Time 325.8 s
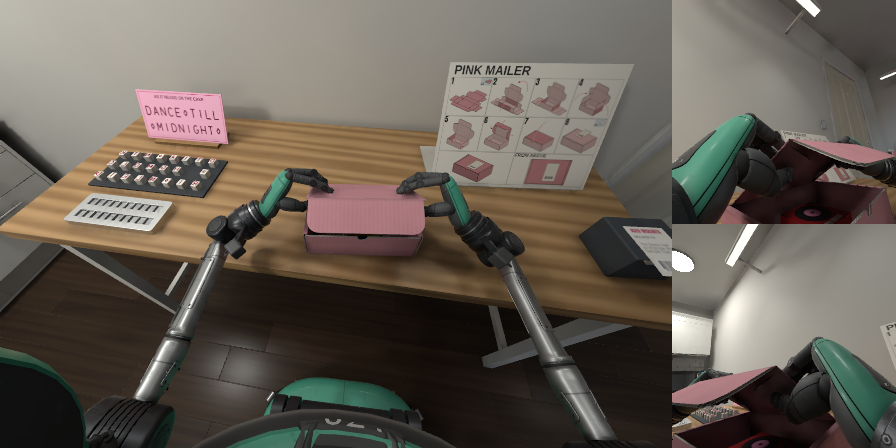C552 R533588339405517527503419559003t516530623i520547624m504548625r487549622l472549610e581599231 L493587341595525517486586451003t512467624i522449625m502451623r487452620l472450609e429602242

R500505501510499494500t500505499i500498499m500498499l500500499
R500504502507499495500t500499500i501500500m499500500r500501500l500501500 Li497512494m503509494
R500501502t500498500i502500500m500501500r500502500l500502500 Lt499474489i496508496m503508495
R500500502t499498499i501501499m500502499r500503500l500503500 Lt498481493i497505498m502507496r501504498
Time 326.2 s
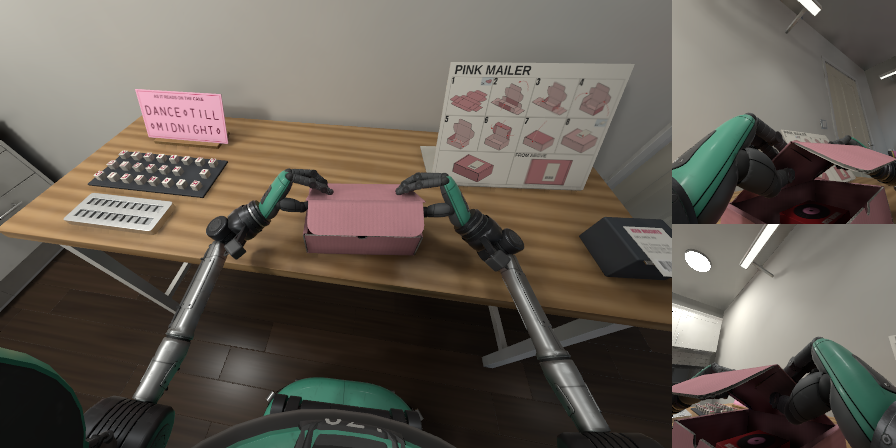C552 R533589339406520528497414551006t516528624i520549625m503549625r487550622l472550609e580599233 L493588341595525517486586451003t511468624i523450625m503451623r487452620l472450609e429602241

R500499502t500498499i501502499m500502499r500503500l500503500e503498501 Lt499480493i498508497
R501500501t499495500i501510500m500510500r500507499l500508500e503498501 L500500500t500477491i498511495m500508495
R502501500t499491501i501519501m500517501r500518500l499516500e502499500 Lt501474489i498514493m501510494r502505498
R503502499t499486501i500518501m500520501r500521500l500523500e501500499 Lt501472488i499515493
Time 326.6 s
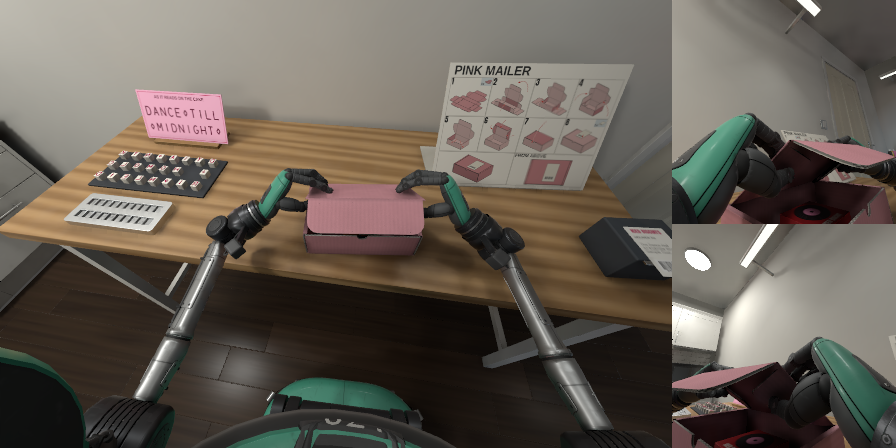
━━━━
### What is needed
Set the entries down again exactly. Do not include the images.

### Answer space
Time 325.8 s
C552 R533588339405517527503419559003t516530623i520547624m504548625r487549622l472549610e581599231 L493587341595525517486586451003t512467624i522449625m502451623r487452620l472450609e429602242

R500505501510499494500t500505499i500498499m500498499l500500499
R500504502507499495500t500499500i501500500m499500500r500501500l500501500 Li497512494m503509494
R500501502t500498500i502500500m500501500r500502500l500502500 Lt499474489i496508496m503508495
R500500502t499498499i501501499m500502499r500503500l500503500 Lt498481493i497505498m502507496r501504498
Time 326.2 s
C552 R533589339406520528497414551006t516528624i520549625m503549625r487550622l472550609e580599233 L493588341595525517486586451003t511468624i523450625m503451623r487452620l472450609e429602241

R500499502t500498499i501502499m500502499r500503500l500503500e503498501 Lt499480493i498508497
R501500501t499495500i501510500m500510500r500507499l500508500e503498501 L500500500t500477491i498511495m500508495
R502501500t499491501i501519501m500517501r500518500l499516500e502499500 Lt501474489i498514493m501510494r502505498
R503502499t499486501i500518501m500520501r500521500l500523500e501500499 Lt501472488i499515493
Time 326.6 s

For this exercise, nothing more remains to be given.